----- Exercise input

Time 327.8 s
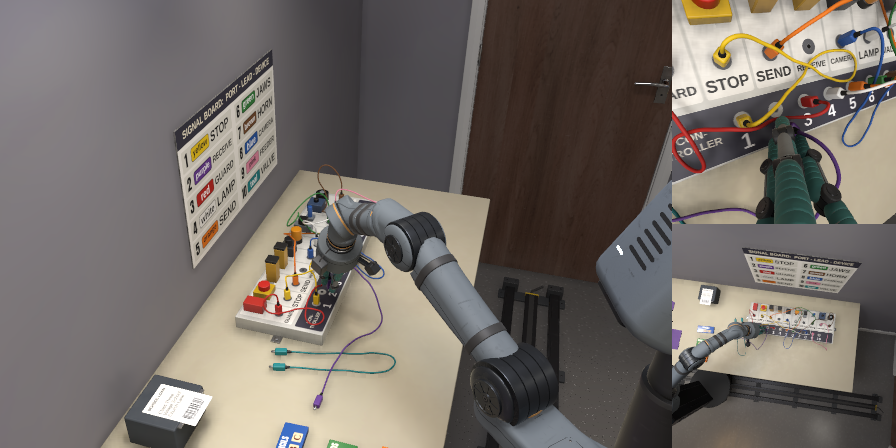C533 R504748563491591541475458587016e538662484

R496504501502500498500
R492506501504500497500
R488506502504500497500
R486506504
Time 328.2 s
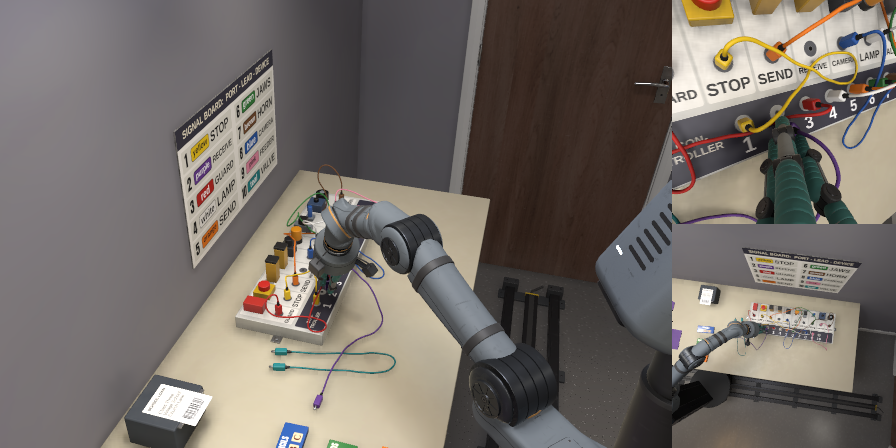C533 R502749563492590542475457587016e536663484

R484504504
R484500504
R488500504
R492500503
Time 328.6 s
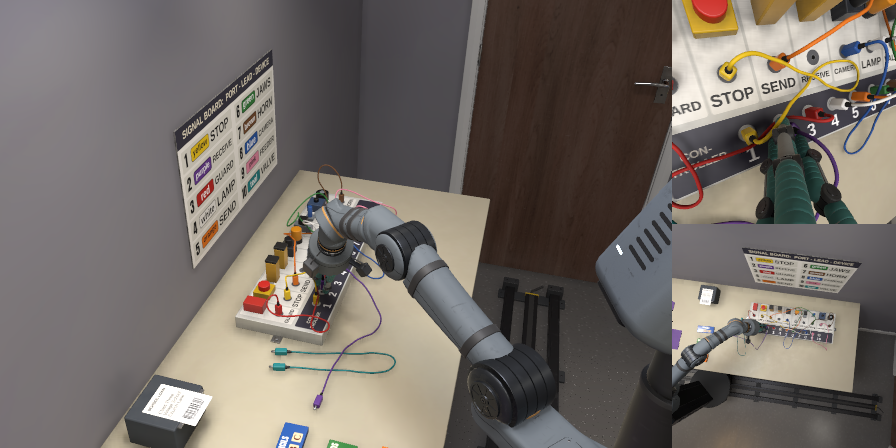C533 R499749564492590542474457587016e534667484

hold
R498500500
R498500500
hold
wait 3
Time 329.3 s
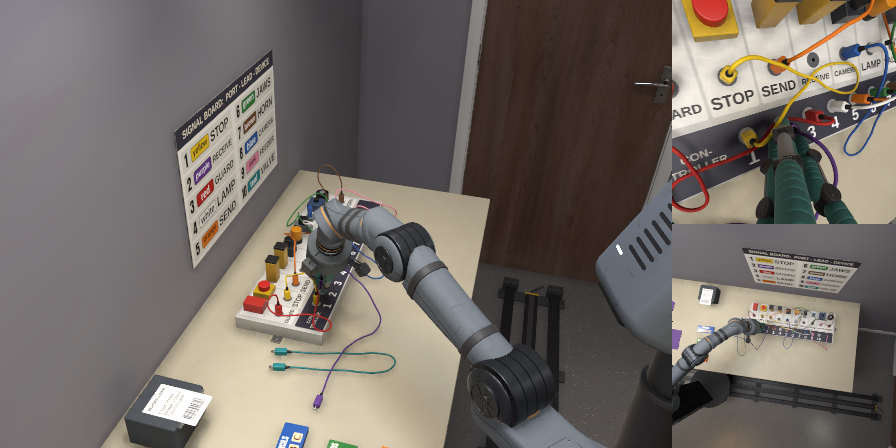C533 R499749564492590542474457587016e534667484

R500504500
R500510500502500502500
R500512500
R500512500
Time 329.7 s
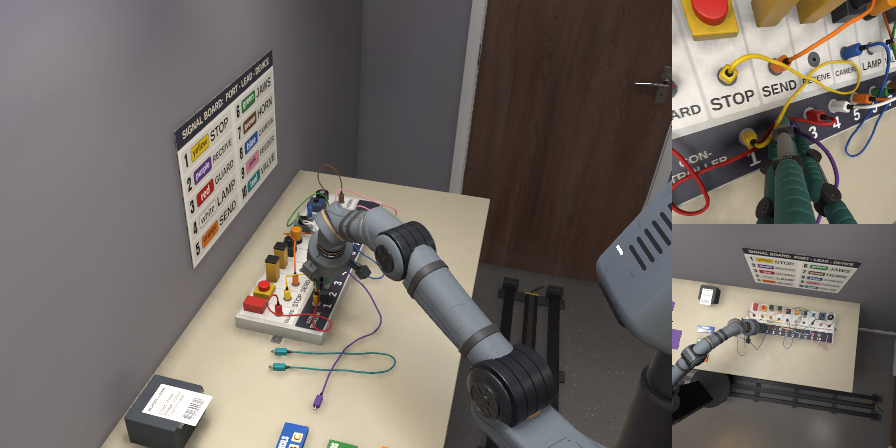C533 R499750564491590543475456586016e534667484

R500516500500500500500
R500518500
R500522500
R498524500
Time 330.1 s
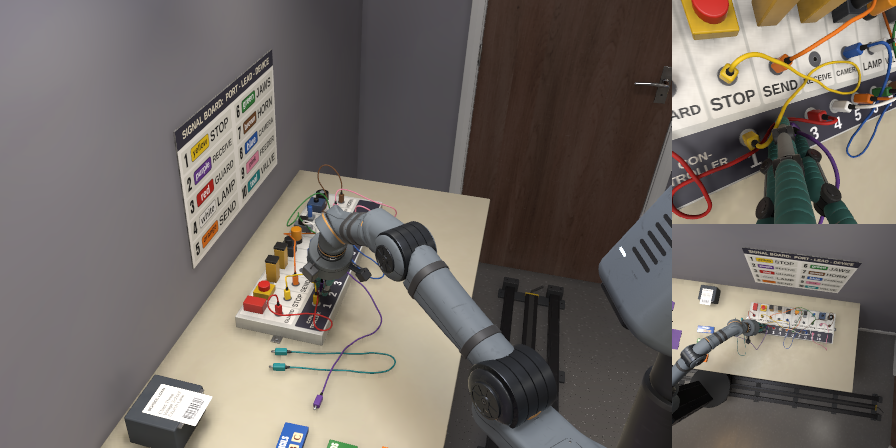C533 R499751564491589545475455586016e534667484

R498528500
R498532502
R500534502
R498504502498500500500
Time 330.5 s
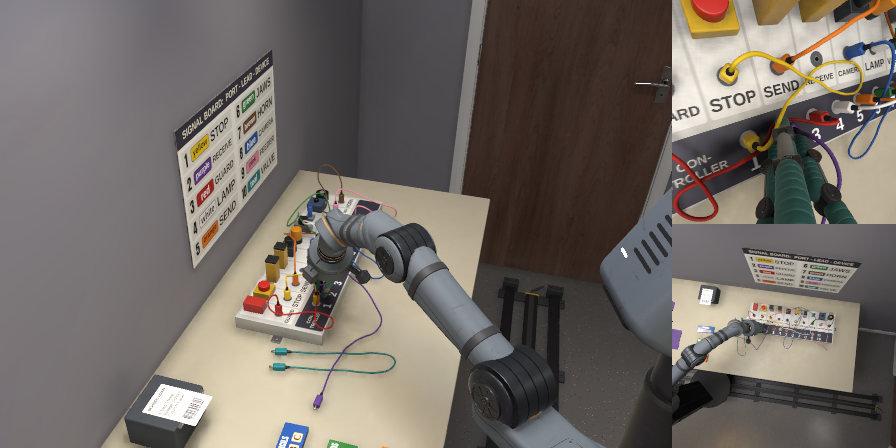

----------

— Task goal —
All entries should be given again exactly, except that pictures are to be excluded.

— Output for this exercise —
Time 327.8 s
C533 R504748563491591541475458587016e538662484

R496504501502500498500
R492506501504500497500
R488506502504500497500
R486506504
Time 328.2 s
C533 R502749563492590542475457587016e536663484

R484504504
R484500504
R488500504
R492500503
Time 328.6 s
C533 R499749564492590542474457587016e534667484

hold
R498500500
R498500500
hold
wait 3
Time 329.3 s
C533 R499749564492590542474457587016e534667484

R500504500
R500510500502500502500
R500512500
R500512500
Time 329.7 s
C533 R499750564491590543475456586016e534667484

R500516500500500500500
R500518500
R500522500
R498524500
Time 330.1 s
C533 R499751564491589545475455586016e534667484

R498528500
R498532502
R500534502
R498504502498500500500
Time 330.5 s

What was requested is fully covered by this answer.